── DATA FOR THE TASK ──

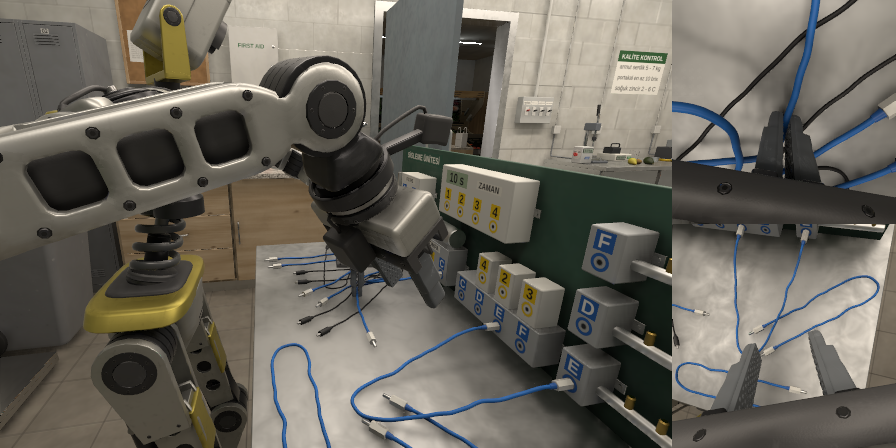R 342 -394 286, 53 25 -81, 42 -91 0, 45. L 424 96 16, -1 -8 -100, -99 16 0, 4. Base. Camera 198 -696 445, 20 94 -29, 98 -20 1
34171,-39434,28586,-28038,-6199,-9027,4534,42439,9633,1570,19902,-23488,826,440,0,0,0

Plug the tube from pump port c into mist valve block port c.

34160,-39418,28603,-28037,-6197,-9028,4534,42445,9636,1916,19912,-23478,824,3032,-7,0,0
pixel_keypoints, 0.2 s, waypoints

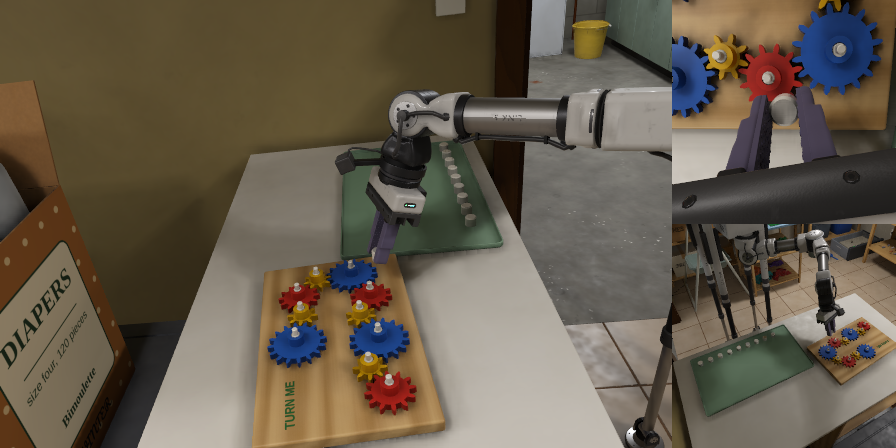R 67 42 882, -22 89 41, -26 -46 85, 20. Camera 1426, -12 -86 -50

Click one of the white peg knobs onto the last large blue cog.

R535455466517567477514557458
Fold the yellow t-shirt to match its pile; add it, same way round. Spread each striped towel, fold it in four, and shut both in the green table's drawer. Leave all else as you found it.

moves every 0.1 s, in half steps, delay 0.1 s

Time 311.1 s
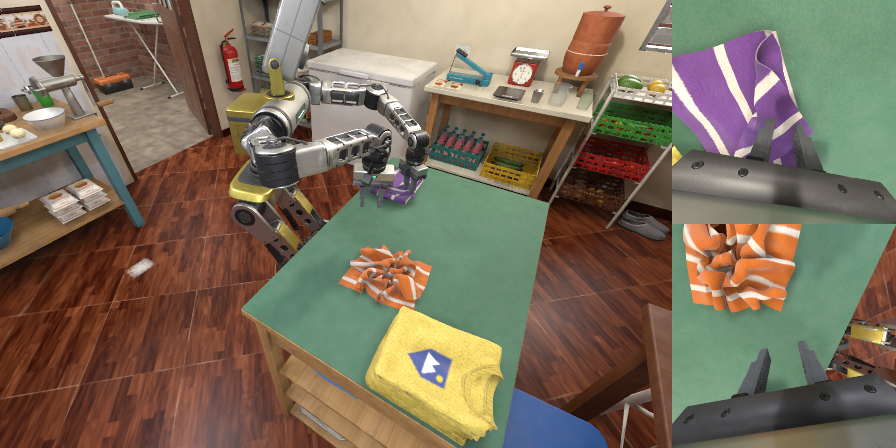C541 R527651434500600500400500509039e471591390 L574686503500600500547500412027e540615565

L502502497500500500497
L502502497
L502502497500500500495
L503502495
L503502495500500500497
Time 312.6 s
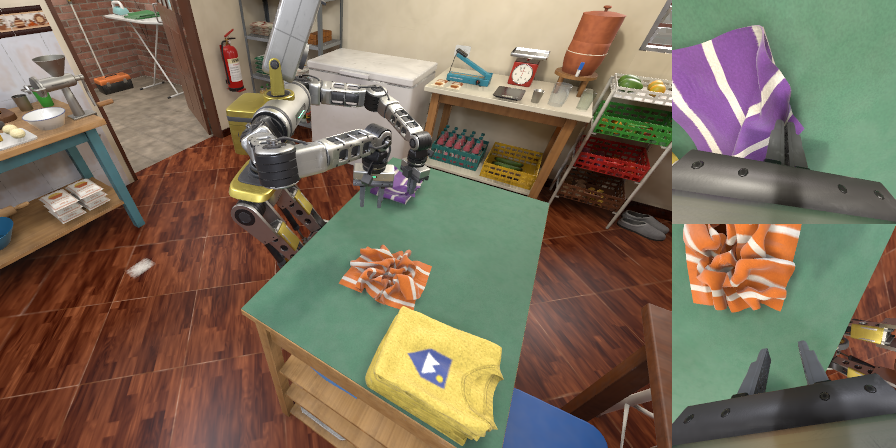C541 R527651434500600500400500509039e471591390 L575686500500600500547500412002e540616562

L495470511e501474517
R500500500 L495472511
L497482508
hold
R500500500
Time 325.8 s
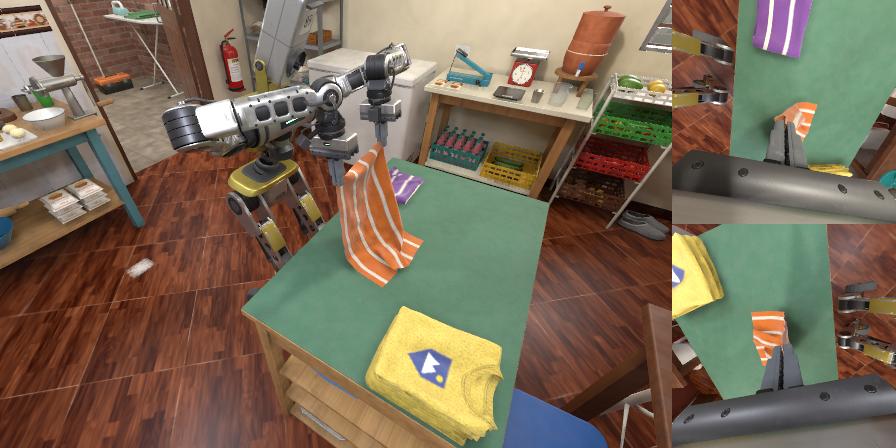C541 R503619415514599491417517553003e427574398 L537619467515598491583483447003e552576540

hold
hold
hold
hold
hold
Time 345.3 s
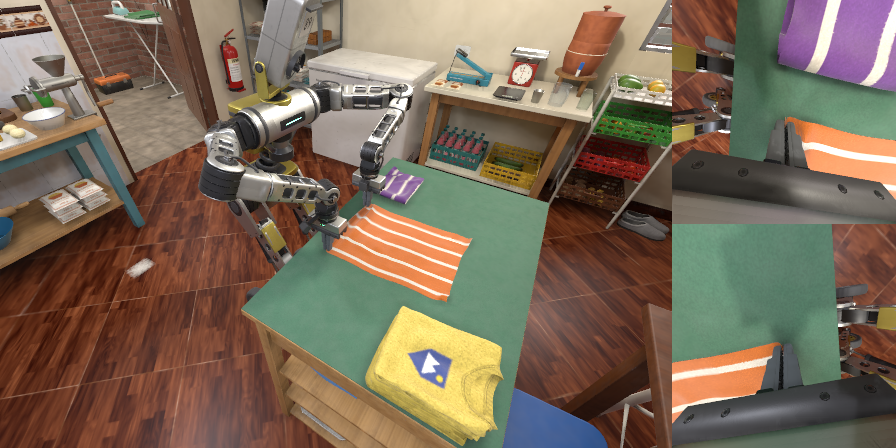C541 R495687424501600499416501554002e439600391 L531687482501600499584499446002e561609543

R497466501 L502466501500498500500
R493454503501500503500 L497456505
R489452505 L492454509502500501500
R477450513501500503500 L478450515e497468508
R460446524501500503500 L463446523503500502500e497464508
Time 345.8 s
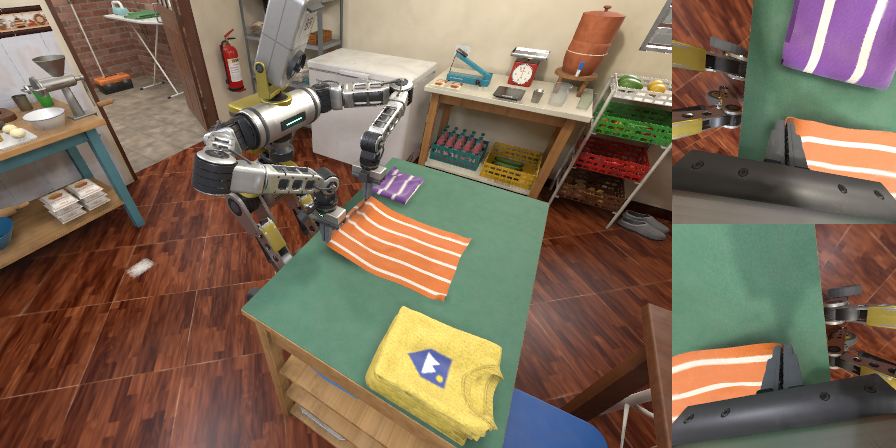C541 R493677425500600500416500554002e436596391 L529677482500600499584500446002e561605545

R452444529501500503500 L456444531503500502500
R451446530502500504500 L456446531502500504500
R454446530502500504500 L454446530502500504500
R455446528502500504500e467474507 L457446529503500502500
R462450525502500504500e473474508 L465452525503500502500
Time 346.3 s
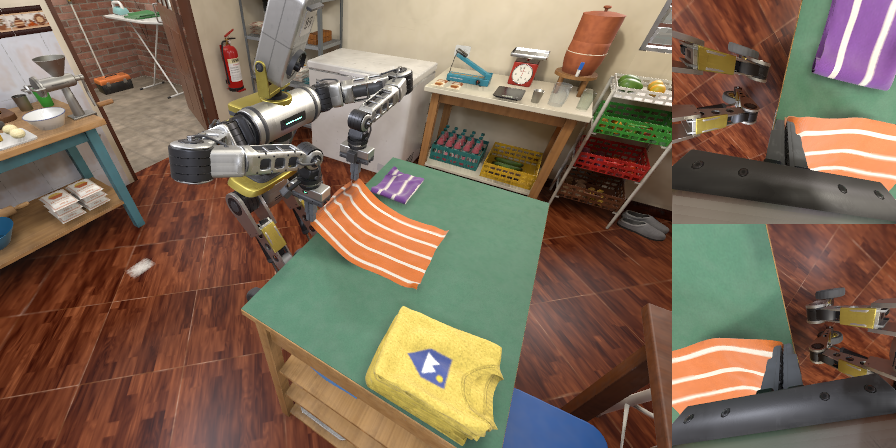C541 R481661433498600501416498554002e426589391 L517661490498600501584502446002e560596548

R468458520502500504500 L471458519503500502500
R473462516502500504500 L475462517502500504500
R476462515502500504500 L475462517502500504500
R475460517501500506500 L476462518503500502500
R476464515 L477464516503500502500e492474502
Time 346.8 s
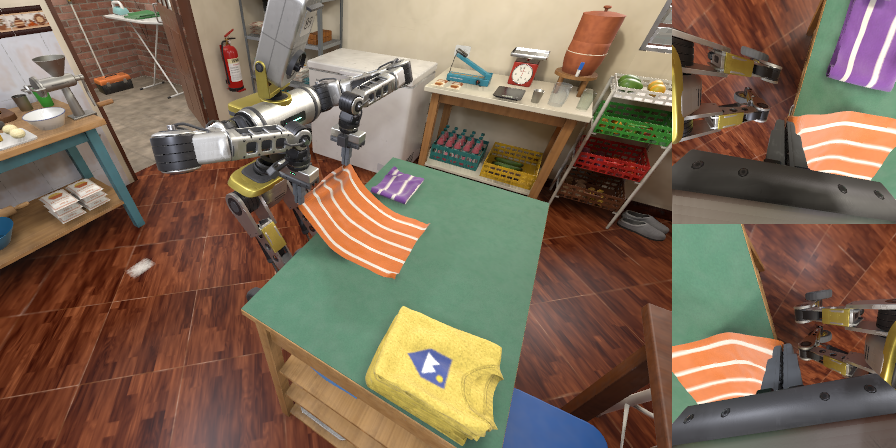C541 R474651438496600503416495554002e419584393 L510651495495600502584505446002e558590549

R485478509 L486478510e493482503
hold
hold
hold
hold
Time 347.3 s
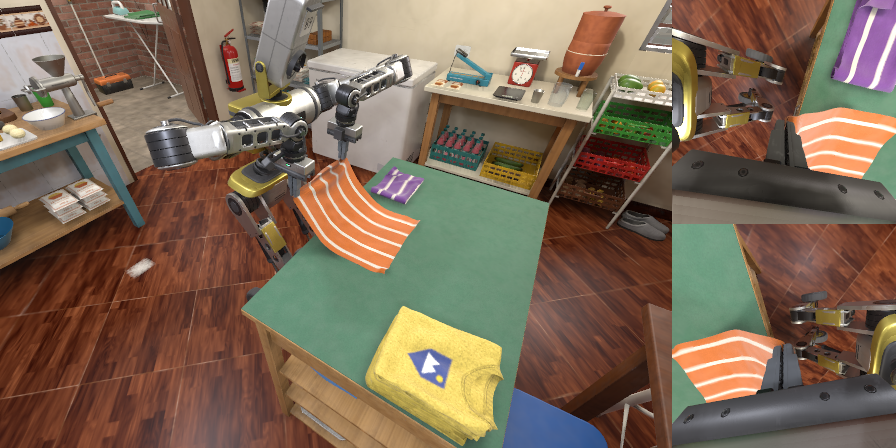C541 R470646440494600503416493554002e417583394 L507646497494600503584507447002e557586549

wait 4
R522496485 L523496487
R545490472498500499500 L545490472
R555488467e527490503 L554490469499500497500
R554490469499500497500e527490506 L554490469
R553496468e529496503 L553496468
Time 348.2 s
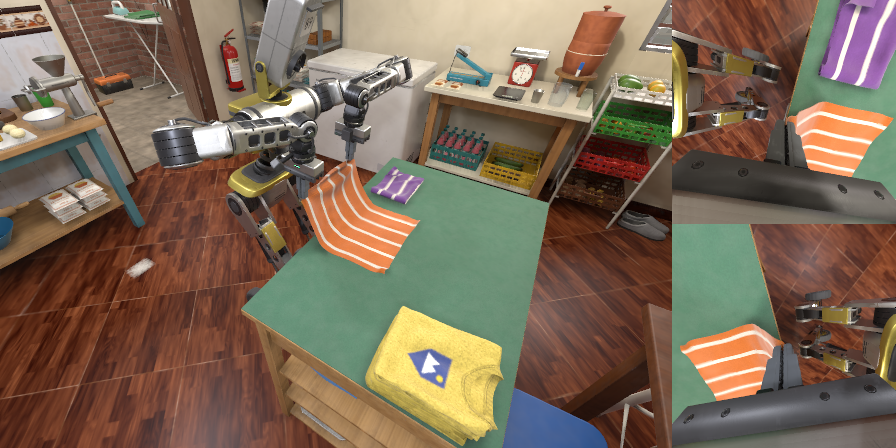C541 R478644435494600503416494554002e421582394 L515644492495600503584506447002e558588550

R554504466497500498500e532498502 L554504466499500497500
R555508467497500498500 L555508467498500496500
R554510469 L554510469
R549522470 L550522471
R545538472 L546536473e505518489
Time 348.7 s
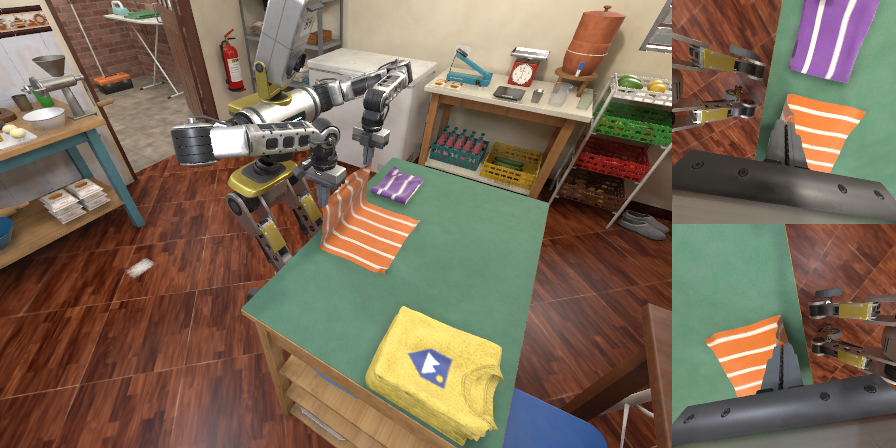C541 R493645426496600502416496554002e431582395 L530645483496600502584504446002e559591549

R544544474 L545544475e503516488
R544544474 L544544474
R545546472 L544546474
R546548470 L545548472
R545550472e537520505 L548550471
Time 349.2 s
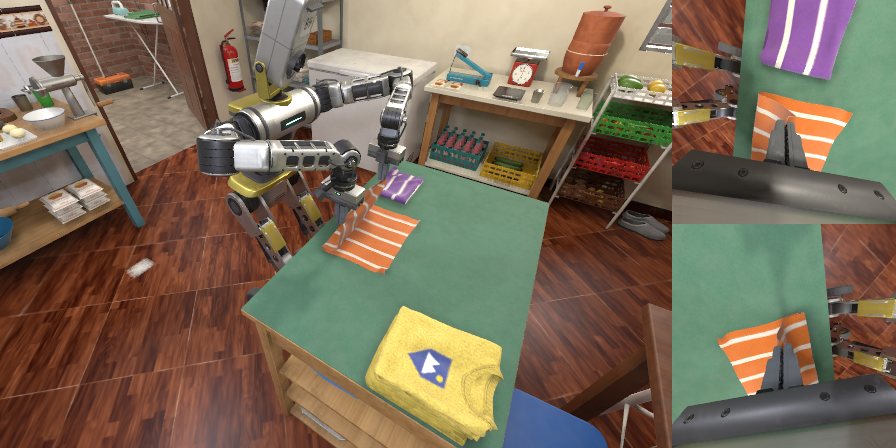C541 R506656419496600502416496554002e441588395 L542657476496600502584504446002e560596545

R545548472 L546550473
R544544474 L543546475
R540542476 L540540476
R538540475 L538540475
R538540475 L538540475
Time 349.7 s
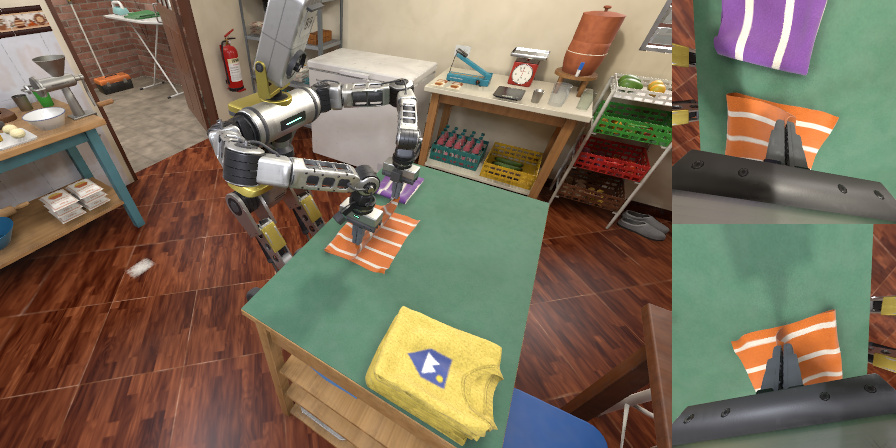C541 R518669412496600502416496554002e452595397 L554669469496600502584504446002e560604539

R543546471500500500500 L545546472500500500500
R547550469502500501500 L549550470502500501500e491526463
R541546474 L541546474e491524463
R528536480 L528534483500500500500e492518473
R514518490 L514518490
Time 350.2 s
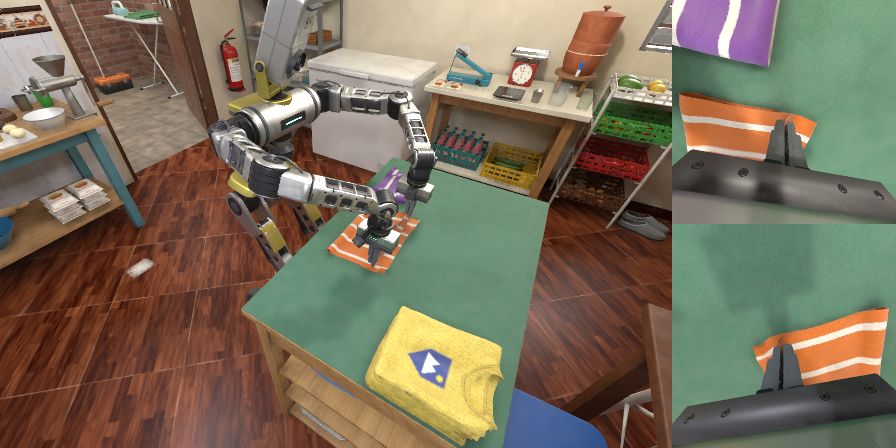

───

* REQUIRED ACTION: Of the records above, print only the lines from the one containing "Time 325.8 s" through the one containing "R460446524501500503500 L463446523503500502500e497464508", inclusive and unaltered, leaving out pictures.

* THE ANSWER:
Time 325.8 s
C541 R503619415514599491417517553003e427574398 L537619467515598491583483447003e552576540

hold
hold
hold
hold
hold
Time 345.3 s
C541 R495687424501600499416501554002e439600391 L531687482501600499584499446002e561609543

R497466501 L502466501500498500500
R493454503501500503500 L497456505
R489452505 L492454509502500501500
R477450513501500503500 L478450515e497468508
R460446524501500503500 L463446523503500502500e497464508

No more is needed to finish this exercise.